> But it is also unclear how to improve the situation.
Then please allow me to make a few suggestions based on my limited experience.
I'll begin by saying it's not really my intention to just show up out of nowhere and demand things. When everything is done, I'll go away and the maintainers will remain. They'll continue being responsible for the project while I get to not think about it anymore. It would be disrespectful to demand that they maintain code I wrote.
The key point I want to make is: it's profoundly demotivating when maintainers don't even engage with the contributors. People spend time and effort learning a project, making the change and sending in the patches in good faith. We ask only for their genuine consideration.
If the patch has issues, it's more than enough to reply with a short review detailing what needs to change in order for the patch to be considered. The most likely result of such a review is a v2 patch set being sent with those exact changes implemented. That is the nature of peer review.
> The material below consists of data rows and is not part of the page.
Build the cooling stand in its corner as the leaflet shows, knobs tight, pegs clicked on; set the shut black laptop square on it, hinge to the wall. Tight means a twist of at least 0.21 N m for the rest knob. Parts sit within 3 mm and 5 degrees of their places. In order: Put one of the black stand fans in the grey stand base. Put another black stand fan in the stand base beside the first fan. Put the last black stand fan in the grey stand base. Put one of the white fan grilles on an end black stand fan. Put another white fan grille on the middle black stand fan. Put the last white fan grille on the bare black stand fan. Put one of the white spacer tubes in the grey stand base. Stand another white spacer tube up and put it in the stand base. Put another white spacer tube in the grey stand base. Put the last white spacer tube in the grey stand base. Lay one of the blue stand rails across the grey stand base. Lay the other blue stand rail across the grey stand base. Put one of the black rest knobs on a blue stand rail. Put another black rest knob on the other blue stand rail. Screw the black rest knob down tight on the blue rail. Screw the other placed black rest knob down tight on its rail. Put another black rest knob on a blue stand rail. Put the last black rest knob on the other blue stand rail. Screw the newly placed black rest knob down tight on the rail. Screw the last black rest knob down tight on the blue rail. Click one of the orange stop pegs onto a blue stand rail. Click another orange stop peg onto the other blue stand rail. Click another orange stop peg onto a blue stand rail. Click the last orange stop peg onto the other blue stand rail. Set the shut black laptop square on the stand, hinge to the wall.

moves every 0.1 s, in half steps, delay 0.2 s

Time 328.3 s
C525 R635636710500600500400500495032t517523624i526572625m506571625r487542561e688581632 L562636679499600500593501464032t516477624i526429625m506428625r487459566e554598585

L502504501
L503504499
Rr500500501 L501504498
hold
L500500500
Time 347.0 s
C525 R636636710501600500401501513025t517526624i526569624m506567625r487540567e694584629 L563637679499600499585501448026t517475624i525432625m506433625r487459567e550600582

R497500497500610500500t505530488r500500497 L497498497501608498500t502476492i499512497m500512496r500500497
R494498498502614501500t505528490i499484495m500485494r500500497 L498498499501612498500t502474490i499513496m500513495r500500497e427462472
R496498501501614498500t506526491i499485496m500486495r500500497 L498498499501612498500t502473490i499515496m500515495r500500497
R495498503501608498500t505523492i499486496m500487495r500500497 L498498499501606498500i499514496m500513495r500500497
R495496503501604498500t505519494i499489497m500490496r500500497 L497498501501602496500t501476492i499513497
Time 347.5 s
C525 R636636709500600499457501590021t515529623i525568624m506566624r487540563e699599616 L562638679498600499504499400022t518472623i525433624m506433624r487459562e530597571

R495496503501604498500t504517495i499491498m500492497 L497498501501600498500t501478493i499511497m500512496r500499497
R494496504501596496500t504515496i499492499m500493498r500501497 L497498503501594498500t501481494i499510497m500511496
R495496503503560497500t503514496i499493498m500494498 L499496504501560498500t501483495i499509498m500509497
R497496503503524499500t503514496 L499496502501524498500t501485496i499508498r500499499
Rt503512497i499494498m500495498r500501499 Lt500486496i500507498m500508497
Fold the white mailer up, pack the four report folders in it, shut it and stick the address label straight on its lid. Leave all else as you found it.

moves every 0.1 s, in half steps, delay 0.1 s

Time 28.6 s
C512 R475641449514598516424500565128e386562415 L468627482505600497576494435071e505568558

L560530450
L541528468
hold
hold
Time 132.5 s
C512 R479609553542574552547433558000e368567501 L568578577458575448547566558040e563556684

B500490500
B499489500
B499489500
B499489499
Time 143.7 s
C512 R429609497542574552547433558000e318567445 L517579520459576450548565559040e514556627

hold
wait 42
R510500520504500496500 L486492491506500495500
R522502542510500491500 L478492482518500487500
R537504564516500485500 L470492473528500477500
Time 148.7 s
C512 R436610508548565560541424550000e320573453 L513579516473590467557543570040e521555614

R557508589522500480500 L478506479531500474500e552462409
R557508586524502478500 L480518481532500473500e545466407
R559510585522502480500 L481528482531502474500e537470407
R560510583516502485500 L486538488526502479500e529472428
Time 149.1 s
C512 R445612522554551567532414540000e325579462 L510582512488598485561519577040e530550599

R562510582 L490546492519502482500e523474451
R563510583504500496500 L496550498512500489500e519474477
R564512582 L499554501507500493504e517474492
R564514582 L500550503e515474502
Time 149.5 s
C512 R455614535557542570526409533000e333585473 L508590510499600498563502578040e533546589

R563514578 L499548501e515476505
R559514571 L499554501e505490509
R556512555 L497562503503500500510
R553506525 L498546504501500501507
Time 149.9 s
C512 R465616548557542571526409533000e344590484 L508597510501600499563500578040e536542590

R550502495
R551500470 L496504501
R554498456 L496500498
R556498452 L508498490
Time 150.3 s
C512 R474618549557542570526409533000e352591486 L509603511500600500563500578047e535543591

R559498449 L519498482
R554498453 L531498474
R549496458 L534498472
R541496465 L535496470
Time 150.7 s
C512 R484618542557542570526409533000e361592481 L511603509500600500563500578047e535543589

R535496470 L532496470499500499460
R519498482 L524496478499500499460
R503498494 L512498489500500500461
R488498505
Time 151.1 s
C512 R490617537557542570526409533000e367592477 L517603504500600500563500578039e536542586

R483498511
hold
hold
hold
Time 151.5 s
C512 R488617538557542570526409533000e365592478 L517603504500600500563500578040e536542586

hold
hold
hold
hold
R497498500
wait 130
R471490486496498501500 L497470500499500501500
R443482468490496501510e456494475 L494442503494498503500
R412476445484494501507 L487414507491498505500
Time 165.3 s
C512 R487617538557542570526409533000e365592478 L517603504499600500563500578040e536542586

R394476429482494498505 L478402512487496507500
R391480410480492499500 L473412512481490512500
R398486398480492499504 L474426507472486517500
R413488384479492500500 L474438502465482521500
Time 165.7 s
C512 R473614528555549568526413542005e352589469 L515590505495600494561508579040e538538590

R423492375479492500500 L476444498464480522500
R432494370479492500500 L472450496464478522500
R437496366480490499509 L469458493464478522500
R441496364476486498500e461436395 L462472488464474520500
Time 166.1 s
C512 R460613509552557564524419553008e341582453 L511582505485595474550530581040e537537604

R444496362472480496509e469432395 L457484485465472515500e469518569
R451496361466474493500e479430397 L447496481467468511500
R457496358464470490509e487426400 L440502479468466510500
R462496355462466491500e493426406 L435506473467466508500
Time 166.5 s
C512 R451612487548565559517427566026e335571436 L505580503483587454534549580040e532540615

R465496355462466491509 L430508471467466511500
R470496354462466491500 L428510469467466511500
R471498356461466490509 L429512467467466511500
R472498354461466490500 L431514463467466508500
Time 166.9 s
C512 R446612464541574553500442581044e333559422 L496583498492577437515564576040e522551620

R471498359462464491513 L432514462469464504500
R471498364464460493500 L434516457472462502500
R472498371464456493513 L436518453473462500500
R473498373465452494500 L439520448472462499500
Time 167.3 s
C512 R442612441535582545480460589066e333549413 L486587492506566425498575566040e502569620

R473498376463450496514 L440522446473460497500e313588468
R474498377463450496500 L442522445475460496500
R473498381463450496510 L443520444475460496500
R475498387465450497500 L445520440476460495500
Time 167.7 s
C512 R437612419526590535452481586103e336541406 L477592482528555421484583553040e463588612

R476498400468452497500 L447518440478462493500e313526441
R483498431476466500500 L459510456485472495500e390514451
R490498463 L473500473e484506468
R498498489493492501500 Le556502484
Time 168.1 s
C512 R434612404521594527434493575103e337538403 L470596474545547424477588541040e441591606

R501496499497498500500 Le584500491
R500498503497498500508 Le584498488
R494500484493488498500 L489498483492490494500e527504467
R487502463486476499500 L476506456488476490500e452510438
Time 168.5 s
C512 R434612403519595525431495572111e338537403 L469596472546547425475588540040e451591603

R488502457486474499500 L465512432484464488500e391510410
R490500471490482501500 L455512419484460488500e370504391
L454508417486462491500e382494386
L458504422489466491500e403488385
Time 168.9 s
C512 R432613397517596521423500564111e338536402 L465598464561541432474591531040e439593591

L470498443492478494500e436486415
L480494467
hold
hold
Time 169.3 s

What usually happens in my experience is the patches get straight up ignored and forgotten about for an untold amount of time. Then the maintainer suddenly shows up and implements the thing himself! That's nice, in the end I got the feature wanted I guess. I just didn't get to become a contributor. I leave wondering why I even bothered to do all that work.
That treatment makes me feel like I'm beneath them, beneath their consideration. I spent days discussing a patch on a mailing list. One person had numerous objections to the idea I was proposing, I tried to address them all but then it turned out he hadn't even read the patch I sent. That seriously almost made me quit on the spot.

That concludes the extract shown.